Il governo ha preso alcune iniziative lodevoli in questi mesi. Ha introdotto nuove regole sul congedo. Ha stanziato le prime risorse per sostenere le famiglie con figli. Ma adesso serve un passo in più: rendere queste decisioni parte di una strategia integrale che riconosca finalmente il ruolo fondamentale della famiglia nel costruire modelli di vita sostenibili.
Se la risposta alla pandemia deve servirci per abbattere quei muri e quelle resistenze che sono all’origine del declino dell’Italia, il tema della famiglia è certamente tra le ricchezze da valorizzare.
Sono state previste giustamente risorse per lavoratori e imprese. Ma qual è il posto delle famiglie in questo disegno per la ripartenza? È stato adottato uno strumento per favorire i congedi nella fase della emergenza. Ma perché non fare di questo primo passo una leva per ragionare in modo sistemico su smart working, part-time, congedi?

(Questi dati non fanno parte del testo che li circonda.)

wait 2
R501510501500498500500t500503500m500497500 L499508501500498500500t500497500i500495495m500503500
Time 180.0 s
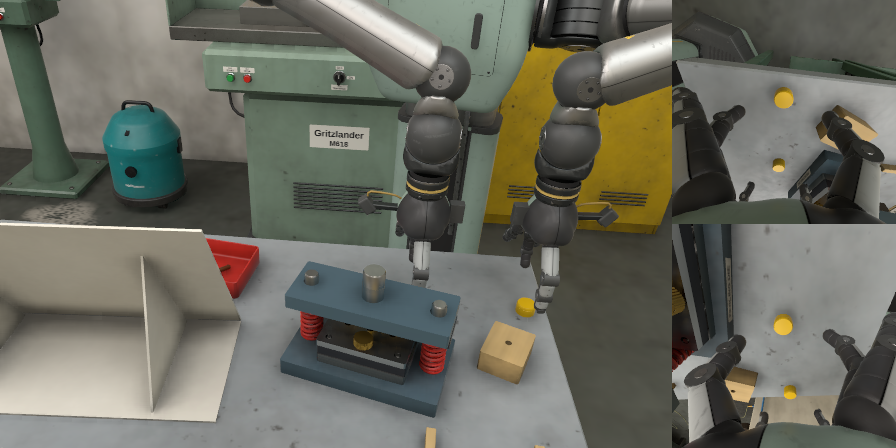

Se non si può aprire la scuola, si snelliscano le procedure burocratiche per mettere in piedi attività per supportare i genitori che lavorano: ad esempio promuovendo un censimento degli spazi disponibili per attività formative e ricreative che consentano di mantenere le distanze; riconoscendo come tirocinio l’eventuale lavoro di studenti di scienze dell’educazione in servizi educativi; invitando le associazioni, le parrocchie, il Terzo settore a ripensare l’offerta per i ragazzi nel corso della bella stagione, attraverso campi estivi che non siano tappabuchi ma occasioni per una vera sperimentazione educativa. Potrebbero nascere cose belle. Infine, è stata annunciata l’estensione in via “straordinaria” dell’attuale “assegno di natalità” ai figli almeno fino ai 14 anni di età. Non è sicuro che accada. Ma deve accadere. Una politica per la famiglia non può che essere “ordinaria”, cioè strutturale. Ed è questo il momento per introdurre un assegno universale che, davanti al futuro incerto, dica alle nuove generazioni: non abbiate paura, l’intera comunità nazionale è con voi quando correte l’avventura della vita. Quello che abbiamo imparato in questo dramma non ancora concluso è che la famiglia è un punto di sintesi, un crocevia di questioni cruciali per un Paese avanzato: dal lavoro alla sanità all’educazione alla tutela dell’ambiente. Anziché prendere misure in astratto e poi cercare di dare qualche piccolo aiuto alle famiglie sia questa l’occasione per fare della famiglia il punto di partenza concreto e “integrale” per sviluppare uno sguardo nuovo che non solo non frenerà, ma darà impulso alla ripartenza. Le famiglie hanno sostenuto l’Italia nell’emergenza, sono state vere scuole di resilienza. Ripartiamo da qui, perché le famiglie riconosciute e sostenute sosterranno l’Italia.